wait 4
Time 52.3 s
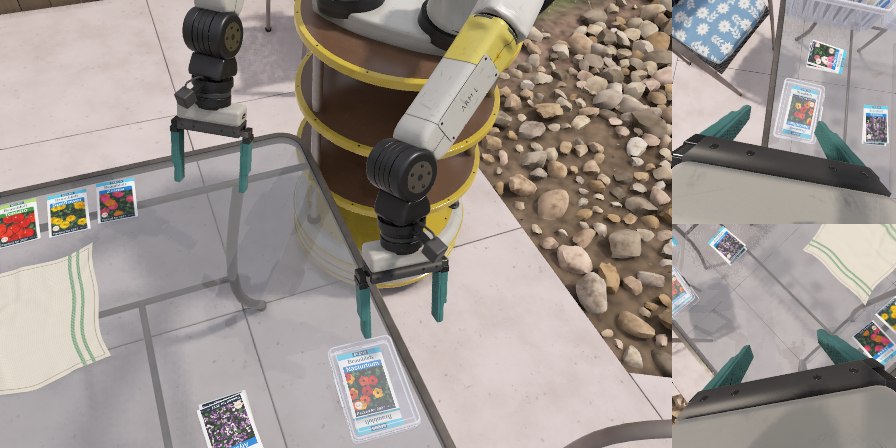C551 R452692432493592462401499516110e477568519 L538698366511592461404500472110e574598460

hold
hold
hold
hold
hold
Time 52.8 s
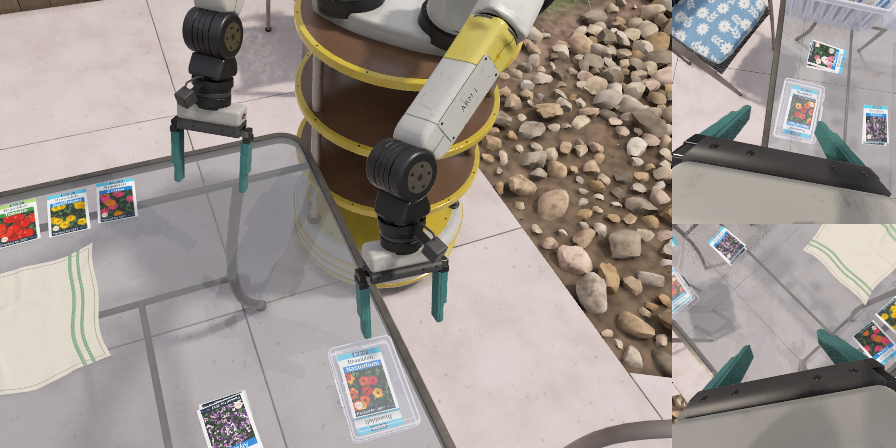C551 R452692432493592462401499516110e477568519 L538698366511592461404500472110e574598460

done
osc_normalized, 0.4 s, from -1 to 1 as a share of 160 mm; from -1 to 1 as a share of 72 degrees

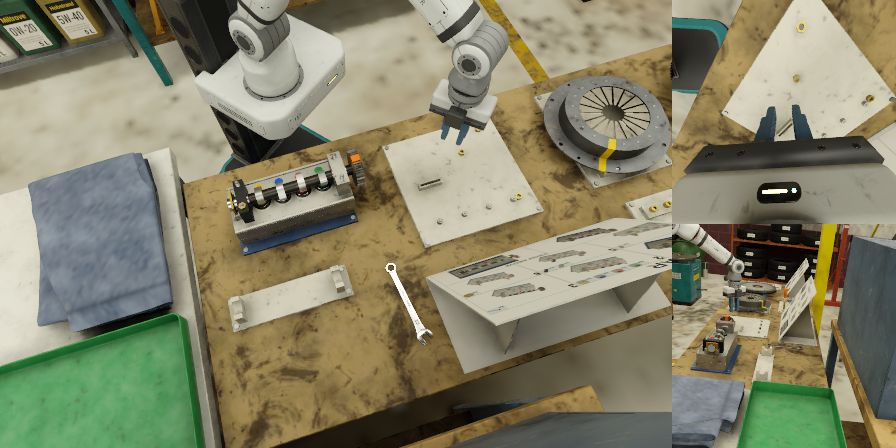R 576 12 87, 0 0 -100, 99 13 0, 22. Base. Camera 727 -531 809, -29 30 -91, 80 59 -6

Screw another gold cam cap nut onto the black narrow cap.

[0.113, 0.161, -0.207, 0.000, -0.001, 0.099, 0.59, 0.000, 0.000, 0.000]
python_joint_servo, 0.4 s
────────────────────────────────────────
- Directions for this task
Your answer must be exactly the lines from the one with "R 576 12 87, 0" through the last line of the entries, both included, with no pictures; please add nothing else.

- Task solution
R 576 12 87, 0 0 -100, 99 13 0, 22. Base. Camera 727 -531 809, -29 30 -91, 80 59 -6

Screw another gold cam cap nut onto the black narrow cap.

[0.113, 0.161, -0.207, 0.000, -0.001, 0.099, 0.59, 0.000, 0.000, 0.000]
python_joint_servo, 0.4 s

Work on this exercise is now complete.